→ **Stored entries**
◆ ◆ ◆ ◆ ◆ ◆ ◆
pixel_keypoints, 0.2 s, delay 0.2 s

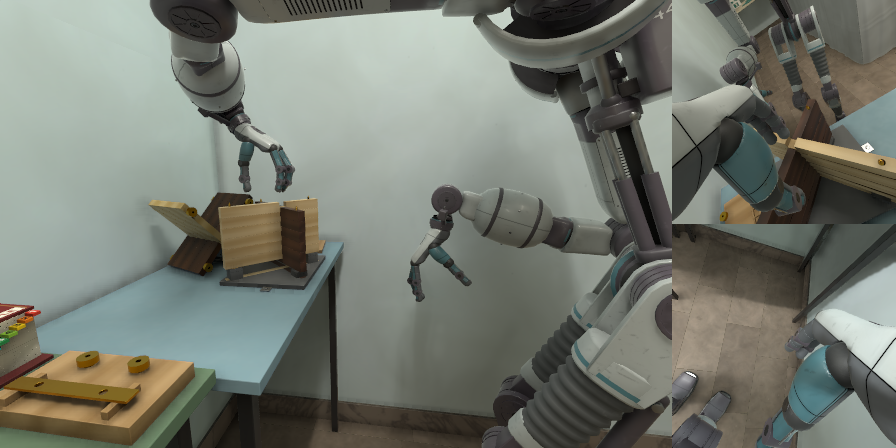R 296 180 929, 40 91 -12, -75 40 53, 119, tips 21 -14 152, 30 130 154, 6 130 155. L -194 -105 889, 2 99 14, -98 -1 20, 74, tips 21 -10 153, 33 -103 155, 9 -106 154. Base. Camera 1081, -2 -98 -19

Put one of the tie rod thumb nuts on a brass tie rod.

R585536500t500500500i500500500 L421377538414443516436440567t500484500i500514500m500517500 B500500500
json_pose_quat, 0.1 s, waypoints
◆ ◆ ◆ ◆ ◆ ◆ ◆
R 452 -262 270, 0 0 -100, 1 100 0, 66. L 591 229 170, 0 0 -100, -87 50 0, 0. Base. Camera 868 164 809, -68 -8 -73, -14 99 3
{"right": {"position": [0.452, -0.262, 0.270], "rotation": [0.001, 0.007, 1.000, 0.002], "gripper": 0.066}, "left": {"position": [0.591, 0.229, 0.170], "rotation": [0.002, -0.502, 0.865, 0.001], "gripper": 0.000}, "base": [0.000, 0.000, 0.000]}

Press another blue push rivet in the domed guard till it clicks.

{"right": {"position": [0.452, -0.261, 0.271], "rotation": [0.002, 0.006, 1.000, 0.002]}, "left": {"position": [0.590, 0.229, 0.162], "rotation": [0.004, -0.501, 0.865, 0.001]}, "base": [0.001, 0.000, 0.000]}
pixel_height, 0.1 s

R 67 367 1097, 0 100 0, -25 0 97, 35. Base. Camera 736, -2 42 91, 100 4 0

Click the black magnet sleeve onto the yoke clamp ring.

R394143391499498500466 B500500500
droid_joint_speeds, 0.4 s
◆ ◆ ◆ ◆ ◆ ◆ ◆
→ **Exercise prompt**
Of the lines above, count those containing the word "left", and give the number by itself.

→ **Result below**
2